Человек привыкает ко всему. Даже к тому, что он уже и человек вовсе. Смирившись, я начал думать трезво. Очевидно, я мог каким-то образом проникать в чужое сознание и становиться его частью, сохраняя при этом и своё «Я». Но как это работает? И насколько это безопасно для меня и для других? Стоит ли вообще дальше экспериментировать с этим? А если «это» опять произойдёт случайно – что тогда? Вспоминать чесотку в щенячьем возрасте?

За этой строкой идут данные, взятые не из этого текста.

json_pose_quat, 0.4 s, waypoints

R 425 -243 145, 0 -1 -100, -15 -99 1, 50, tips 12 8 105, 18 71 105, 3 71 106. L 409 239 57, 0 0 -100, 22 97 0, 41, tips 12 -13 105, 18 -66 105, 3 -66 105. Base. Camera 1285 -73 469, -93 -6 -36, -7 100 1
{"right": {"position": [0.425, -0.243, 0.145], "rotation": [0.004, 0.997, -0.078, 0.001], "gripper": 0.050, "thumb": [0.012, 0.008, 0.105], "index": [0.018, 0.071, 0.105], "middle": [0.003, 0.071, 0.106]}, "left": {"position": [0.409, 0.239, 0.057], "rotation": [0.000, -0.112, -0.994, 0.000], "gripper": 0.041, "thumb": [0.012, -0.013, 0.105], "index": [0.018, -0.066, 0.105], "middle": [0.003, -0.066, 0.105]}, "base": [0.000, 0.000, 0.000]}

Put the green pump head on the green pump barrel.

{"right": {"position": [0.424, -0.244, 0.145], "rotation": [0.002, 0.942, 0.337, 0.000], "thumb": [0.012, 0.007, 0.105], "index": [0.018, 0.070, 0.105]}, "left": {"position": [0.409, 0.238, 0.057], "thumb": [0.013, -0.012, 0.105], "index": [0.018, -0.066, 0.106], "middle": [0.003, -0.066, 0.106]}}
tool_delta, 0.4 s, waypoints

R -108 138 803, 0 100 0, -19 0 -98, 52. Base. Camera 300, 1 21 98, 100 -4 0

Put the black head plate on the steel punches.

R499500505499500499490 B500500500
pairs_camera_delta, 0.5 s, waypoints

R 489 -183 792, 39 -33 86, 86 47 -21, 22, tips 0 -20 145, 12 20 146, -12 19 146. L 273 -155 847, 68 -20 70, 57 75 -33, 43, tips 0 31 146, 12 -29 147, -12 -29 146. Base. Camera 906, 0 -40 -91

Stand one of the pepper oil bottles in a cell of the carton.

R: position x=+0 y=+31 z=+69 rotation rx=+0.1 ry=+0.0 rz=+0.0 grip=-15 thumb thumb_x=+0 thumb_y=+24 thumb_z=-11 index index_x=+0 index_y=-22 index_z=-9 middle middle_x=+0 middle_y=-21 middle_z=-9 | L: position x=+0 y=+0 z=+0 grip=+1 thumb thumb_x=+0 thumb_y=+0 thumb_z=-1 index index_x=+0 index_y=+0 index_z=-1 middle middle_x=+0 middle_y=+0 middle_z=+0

В институт я загнездился совсем недавно, и обходились со мной соответственно. То есть только делали вид, что замечают. Времена стояли смутные, и разрабатывать мои скрытые способности особых возможностей не было. Мне срочно нужен был ход конём. И я решился: приволок-таки с улицы домой симпатичную потасканную дворнягу, накормил до отвала и стал заглядывать ей в глаза. Дворняга блаженно мигала, силилась лизнуть мне руку, стучала хвостом и никак не хотела упереться в меня взглядом секунд так хотя бы на пять. В конце концов я на неё прикрикнул, и она непонимающе уставилась на меня своими влажными тоскующими глазами, и я уловил эту тоску, положил ей руку на голову, погладил и забормотал «…бедная ты бедная, что за жизнь у тебя такая собачья…», и вдруг в голове уже знакомо угнездилась боль, собачьи глаза сделались близко-близко, потом пропали и… Я был в ней. Я был ею. Мне было хорошо и тревожно одновременно. Я был сыт, но ждал пинка. Меня уже выкидывали за дверь, вот так же без причины наорав и проигнорировав детский рёв. И ещё что-то чужое …тяжелое… прямо в моей голове… и этот запах… у-уу-ууу-ууууу!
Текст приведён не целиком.